30 As argument before me reflected the concern of the First-tier Tribunal about the way these cases were heard, I add the following more general comments where a DLA or similar appeal falls to be decided in the same session as an ESA or similar appeal.
31 Tribunals must always comply with the Composition Order with regard to the hearing of appeals. That applies to the full hearing on the day of any oral hearing, not merely the decision-making after a hearing. That prevents a common hearing of the two appeals. While tribunals have power to waive aspects of their procedures, particularly if parties consent, they cannot alter their composition.

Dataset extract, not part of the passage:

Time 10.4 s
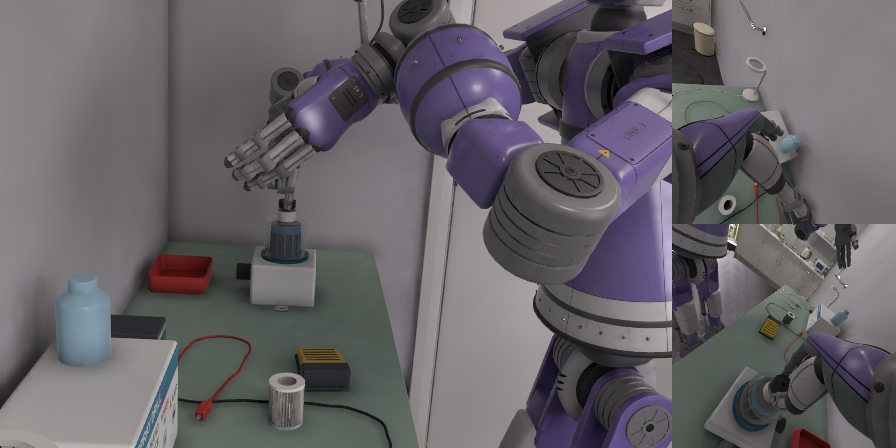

31 Where appeals listed in a single session have both a common appellant and a common respondent but require different constitutions, it is relatively easy for the judge and the medical member to hear an ESA appeal either before or after the three members hear a DLA appeal. In some cases, there may be a natural order for the two cases to be considered, for example for chronological reasons. The order is a matter for case management directions or for the tribunal on the day, and of course an explanation to the appellant.
32 In deciding the order, tribunals should have in mind that the disability qualified member will not have seen the evidence and submissions for the ESA decision before the hearing unless they have been incorporated expressly into the DLA papers. More generally he or she may have no expertise in such matters. He or she should not take part in the hearing of the ESA appeal. If he or she is present during the ESA appeal hearing it is in the formal sense only as a member of the public.

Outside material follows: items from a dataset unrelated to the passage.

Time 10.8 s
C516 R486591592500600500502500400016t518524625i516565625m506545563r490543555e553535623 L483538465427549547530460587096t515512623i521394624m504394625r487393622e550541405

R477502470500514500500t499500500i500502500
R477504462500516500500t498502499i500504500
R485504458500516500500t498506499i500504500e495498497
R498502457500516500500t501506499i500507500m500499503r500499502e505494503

33 Although there is a common respondent, in practice this may be in name only. The tribunal should have in mind that different parts of the Department for Work and Pensions are often not aware of actions of other parts of the Department related to a single claimant. Assumptions should not be made about what is actually in evidence in separate appeals in the same session if evidence for one appeal has not been put in evidence or referred to in the other appeal by either party or any case management direction. Tribunals should take care not to rely in one appeal on evidence contested in another appeal until the contested issues have been resolved and it is accepted that that evidence and any the tribunal findings about it are in issue in the other appeal.
34 Separately constituted tribunals should make separate decisions, and should ensure that the relevant parts of any record of consecutive proceedings are separate and any statements of reasons are separate. That will ensure that only the appropriate evidence is considered in each appeal and that separate consideration is given to issues that are not common to the appeals. Failure to do that causes problems on any further appeal on either or both the decisions and, as here, can cause problems for any rehearing.